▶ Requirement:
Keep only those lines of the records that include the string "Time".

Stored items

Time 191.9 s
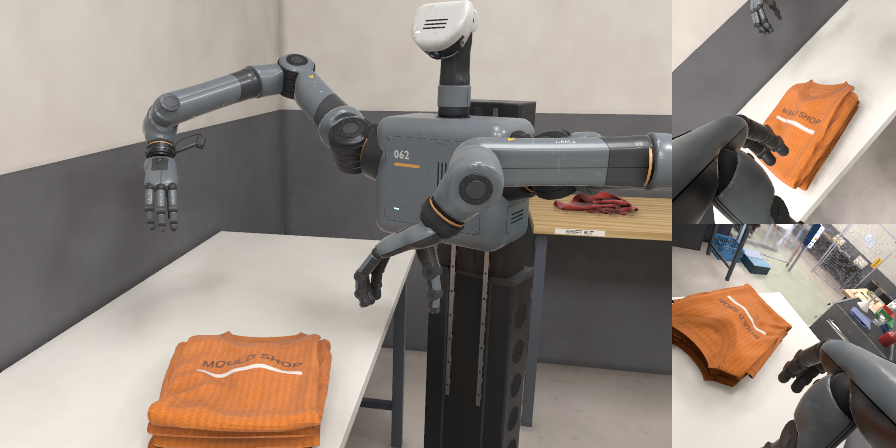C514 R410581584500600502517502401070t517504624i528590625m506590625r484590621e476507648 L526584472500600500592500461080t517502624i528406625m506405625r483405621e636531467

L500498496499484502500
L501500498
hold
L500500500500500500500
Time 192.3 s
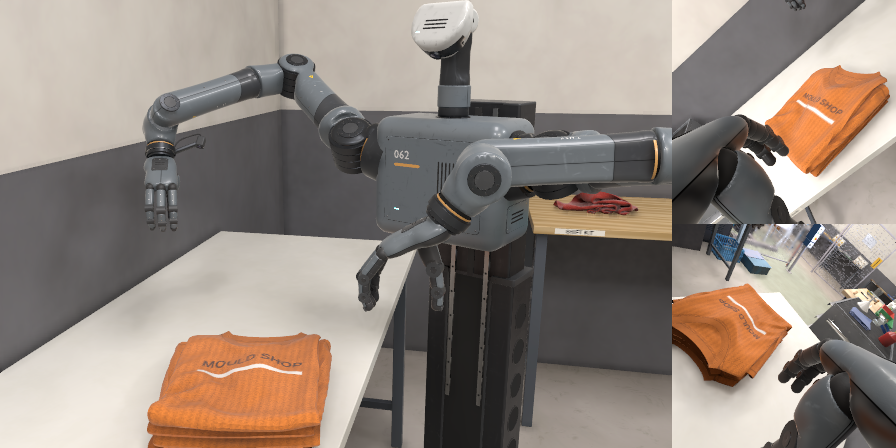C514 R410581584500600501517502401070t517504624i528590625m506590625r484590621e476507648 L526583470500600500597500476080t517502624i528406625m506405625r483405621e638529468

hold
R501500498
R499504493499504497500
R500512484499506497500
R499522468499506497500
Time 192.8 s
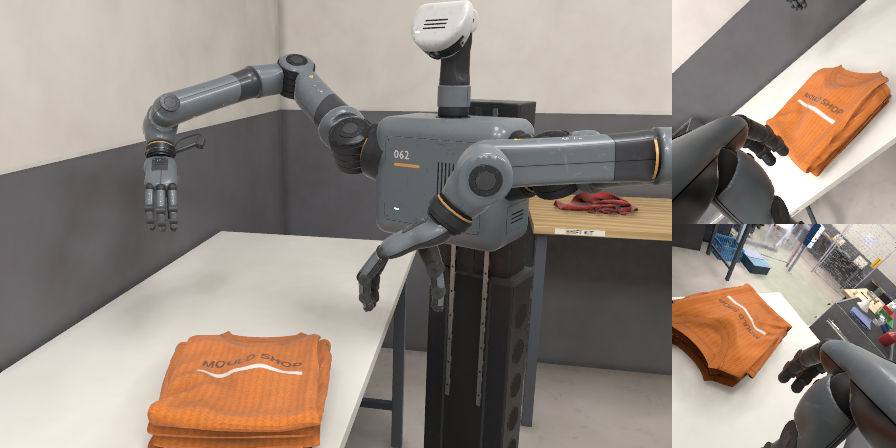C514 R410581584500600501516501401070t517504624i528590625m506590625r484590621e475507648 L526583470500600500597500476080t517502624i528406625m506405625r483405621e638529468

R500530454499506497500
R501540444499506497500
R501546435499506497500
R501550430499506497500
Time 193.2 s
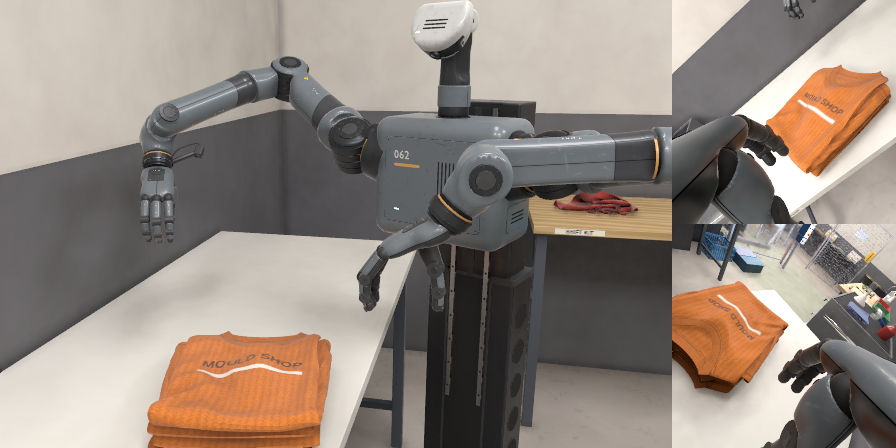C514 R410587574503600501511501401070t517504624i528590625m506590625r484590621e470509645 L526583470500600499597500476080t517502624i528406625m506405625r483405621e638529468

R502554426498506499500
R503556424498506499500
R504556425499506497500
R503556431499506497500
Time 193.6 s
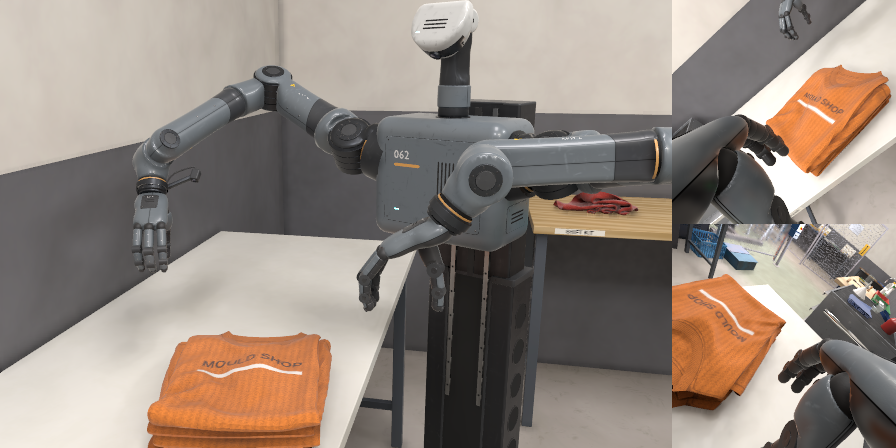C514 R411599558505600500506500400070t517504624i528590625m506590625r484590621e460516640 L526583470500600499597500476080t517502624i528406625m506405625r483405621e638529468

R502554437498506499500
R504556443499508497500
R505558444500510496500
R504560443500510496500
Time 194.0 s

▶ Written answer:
Time 191.9 s
Time 192.3 s
Time 192.8 s
Time 193.2 s
Time 193.6 s
Time 194.0 s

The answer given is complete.